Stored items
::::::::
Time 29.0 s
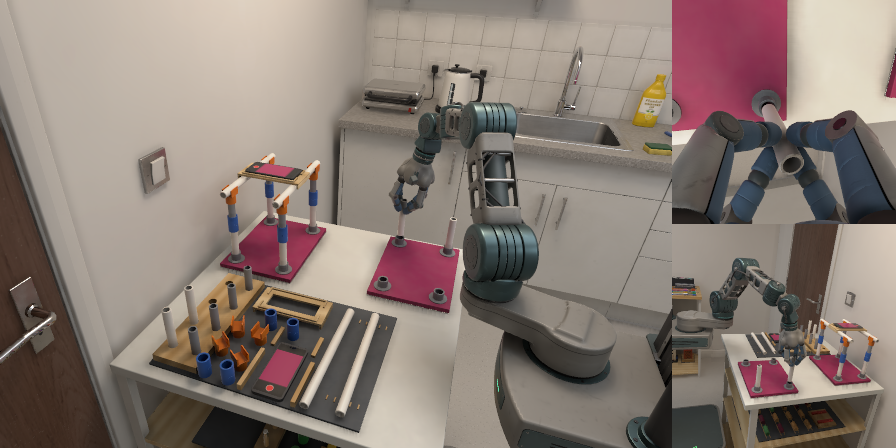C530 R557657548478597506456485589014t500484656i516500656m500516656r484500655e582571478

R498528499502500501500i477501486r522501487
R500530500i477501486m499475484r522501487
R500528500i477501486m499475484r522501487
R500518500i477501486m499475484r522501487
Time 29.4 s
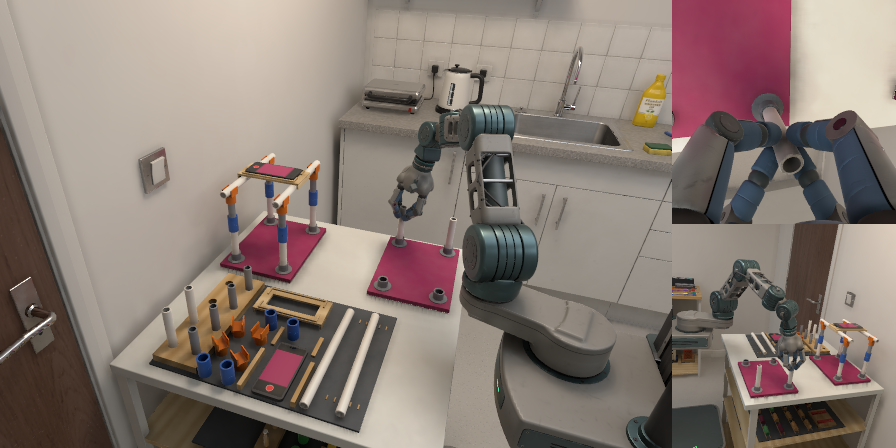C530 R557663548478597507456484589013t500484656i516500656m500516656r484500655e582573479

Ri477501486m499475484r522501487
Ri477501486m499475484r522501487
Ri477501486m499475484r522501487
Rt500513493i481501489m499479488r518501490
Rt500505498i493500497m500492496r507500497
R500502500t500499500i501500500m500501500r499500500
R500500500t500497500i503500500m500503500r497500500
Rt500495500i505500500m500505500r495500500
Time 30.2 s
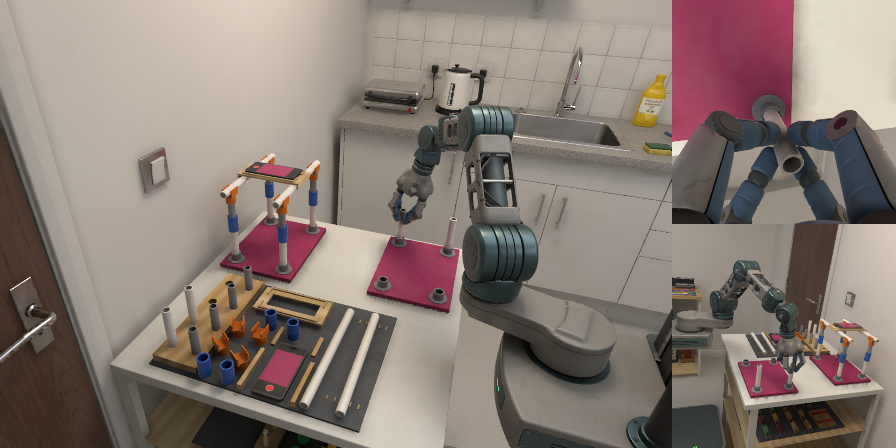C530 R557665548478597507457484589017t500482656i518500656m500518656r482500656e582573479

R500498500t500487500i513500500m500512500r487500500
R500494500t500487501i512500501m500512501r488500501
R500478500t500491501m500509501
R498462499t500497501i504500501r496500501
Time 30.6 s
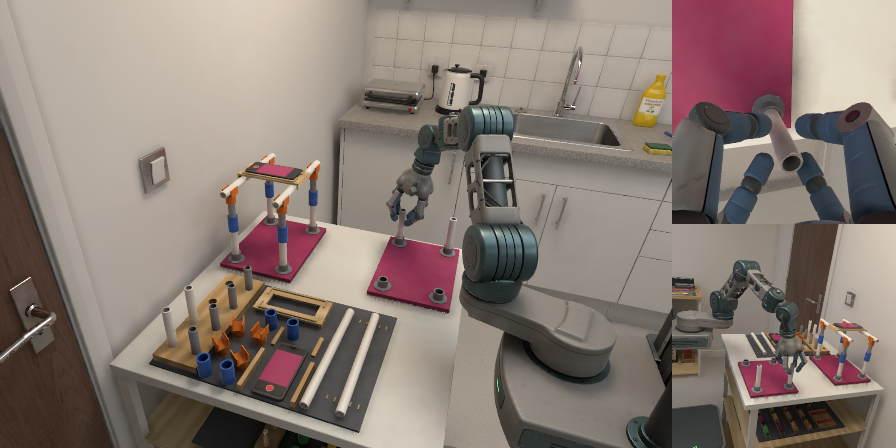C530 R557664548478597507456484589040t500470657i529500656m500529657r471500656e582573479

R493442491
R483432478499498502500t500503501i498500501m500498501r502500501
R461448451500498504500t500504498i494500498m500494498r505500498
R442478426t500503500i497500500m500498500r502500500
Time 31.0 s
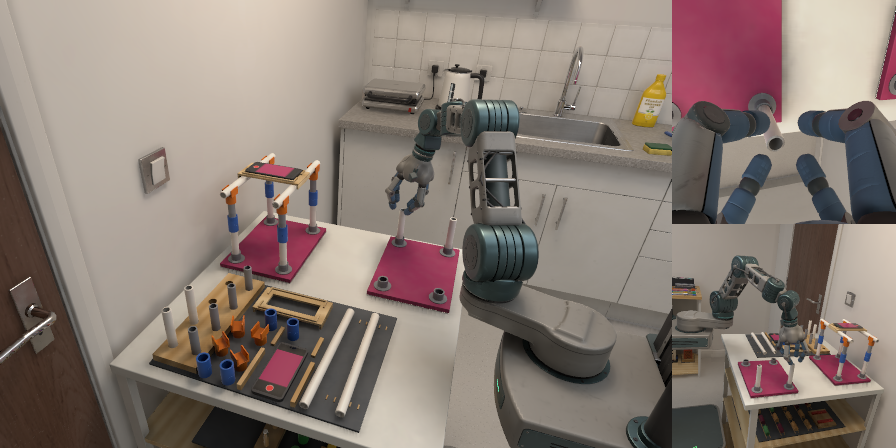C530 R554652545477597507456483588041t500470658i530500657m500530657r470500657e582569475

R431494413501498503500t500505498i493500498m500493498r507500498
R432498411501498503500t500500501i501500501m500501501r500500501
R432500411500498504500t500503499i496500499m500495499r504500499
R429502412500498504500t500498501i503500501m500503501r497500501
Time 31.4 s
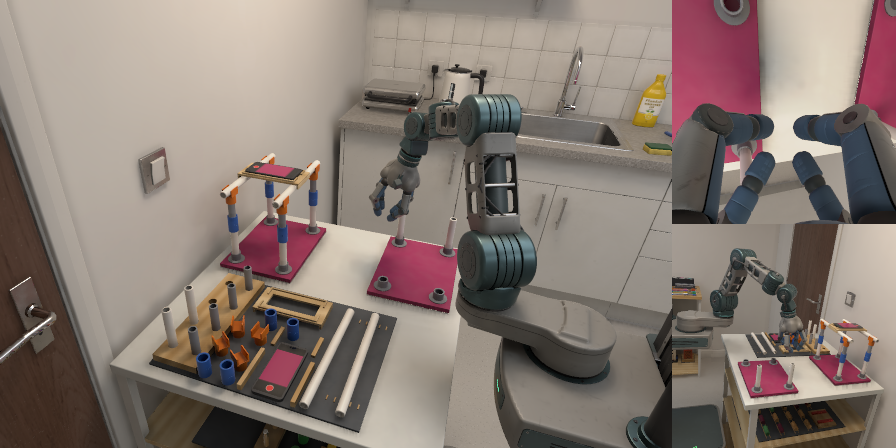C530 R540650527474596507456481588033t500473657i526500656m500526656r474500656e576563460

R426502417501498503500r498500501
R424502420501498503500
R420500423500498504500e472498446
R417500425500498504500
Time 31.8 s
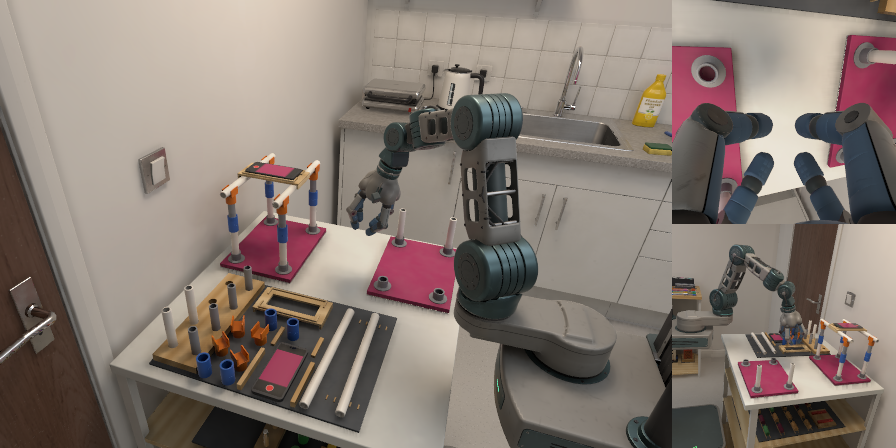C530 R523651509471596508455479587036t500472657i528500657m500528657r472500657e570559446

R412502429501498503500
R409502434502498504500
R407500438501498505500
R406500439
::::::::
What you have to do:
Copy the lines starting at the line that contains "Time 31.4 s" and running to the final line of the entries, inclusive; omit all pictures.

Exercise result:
Time 31.4 s
C530 R540650527474596507456481588033t500473657i526500656m500526656r474500656e576563460

R426502417501498503500r498500501
R424502420501498503500
R420500423500498504500e472498446
R417500425500498504500
Time 31.8 s
C530 R523651509471596508455479587036t500472657i528500657m500528657r472500657e570559446

R412502429501498503500
R409502434502498504500
R407500438501498505500
R406500439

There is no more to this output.